Notre territoire a longtemps souffert des nuisances de la station d'épuration qu'elles soient olfactives ou environnementales. La fin de l'épandage dans la plaine a été un pas important pour y mettre fin.
Aujourd'hui le SIAAP (Syndicat interdépartemental pour l'assainissement de l'agglomération parisienne) peine à trouver des terres d'accueil pour les boues d'Achères.
Les 76 communes d'Eure et Loir que le préfet vient de désigner comme telles deviennent selon leurs propres termes "le dépotoir de l'Ile de France". En réaction et suite aux protestations légitimes des populations, le directeur du parc régional du Perche a suggéré au SIAAP d'épandre les boues sur des terres situées à proximité de la station d'Achères qui les produit. Or quelle commune est la plus proche de la station d'épuration sinon la nôtre ? Même si la question paraît surréaliste, y a t-il un risque de retour de l'épandage sur la plaine ?

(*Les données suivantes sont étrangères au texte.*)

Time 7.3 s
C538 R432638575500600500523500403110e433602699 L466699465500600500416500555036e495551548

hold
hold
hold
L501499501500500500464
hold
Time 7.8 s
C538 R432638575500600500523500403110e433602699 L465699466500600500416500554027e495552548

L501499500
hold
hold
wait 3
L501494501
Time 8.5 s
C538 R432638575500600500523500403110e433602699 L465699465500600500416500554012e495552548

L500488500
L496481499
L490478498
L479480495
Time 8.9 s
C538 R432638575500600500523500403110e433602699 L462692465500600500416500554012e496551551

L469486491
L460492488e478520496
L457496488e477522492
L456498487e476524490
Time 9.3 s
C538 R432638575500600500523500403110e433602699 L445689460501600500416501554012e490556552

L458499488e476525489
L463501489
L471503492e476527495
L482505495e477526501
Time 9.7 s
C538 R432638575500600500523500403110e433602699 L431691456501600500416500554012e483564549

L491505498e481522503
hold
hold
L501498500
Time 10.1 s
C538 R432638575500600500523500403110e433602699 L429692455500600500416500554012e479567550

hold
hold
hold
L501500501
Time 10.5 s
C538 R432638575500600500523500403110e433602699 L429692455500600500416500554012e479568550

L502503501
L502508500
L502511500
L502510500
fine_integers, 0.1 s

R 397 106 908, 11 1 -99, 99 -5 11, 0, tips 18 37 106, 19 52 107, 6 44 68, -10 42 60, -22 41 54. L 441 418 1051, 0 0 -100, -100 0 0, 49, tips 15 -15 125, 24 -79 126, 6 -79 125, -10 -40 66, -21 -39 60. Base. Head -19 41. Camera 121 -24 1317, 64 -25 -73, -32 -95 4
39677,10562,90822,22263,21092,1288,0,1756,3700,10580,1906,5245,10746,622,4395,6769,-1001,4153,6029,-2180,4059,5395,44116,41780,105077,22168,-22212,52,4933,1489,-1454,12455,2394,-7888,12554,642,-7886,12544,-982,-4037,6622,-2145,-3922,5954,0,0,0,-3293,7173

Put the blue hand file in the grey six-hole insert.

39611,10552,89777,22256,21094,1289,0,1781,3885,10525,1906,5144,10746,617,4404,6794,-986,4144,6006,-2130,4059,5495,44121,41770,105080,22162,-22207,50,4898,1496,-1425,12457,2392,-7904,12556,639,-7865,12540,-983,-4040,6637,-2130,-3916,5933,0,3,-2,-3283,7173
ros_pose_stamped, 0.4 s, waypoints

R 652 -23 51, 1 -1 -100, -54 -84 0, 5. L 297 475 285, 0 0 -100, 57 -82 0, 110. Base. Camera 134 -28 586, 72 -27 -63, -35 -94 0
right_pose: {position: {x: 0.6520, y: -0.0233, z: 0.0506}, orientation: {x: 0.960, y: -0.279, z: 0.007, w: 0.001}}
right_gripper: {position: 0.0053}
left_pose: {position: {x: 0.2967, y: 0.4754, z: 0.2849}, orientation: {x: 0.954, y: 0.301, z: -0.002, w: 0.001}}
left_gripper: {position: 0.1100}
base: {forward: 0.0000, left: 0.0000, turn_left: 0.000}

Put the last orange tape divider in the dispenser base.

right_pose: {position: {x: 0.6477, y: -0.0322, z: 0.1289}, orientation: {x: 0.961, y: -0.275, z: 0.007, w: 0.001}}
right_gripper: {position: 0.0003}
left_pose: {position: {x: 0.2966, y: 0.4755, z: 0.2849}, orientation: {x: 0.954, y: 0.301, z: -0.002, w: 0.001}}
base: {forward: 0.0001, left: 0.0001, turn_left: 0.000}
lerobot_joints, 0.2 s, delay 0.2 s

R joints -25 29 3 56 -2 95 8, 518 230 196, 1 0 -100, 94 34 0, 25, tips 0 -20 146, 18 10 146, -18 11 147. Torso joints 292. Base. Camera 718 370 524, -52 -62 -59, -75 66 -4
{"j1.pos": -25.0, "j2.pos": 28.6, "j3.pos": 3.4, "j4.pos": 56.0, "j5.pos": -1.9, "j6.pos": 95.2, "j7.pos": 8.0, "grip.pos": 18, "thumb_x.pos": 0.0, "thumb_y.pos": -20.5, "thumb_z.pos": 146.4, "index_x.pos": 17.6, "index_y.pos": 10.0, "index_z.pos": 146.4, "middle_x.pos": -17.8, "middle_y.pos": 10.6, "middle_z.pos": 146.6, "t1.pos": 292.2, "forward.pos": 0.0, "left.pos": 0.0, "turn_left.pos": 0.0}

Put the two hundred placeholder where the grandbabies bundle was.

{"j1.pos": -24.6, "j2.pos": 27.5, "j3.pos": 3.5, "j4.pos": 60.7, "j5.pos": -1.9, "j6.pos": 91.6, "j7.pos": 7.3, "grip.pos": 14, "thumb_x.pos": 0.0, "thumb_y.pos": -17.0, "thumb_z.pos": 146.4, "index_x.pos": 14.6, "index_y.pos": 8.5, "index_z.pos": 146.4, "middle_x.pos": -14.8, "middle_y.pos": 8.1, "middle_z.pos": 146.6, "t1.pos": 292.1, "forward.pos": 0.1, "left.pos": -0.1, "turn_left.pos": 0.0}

Nous sommes méfiants car la décision relève d'une technocratie qui n'a jamais hésité quand il s'agit de défigurer la plaine d'Achères avec des projets autoroutiers, des pylônes électriques, ou des infrastructures industrielles lourdes. En quoi pouvons-nous être assurés que les boues de la station ne vont pas de nouveau polluer notre territoire ? C'est une question peut-être sans objet mais importante pour l'environnement que nous posons à M. le Maire et à ses services.
[Mise à jour du 8 juin] Renseignements pris auprès de M. Boudier Directeur Général des Services, la question ne pourrait se traiter sans l'aval de la DRIRE à l'initiative du SIAAP, dont il faudrait se rapprocher et en tout cas pas sans que la ville ne soit informée. Aucun projet en ce sens n'existe à sa connaissance, dont acte. Nous restons néanmoins attentifs car il est possible que la question de l'entreposage des déchets sur certains terrains revienne sur le tapis.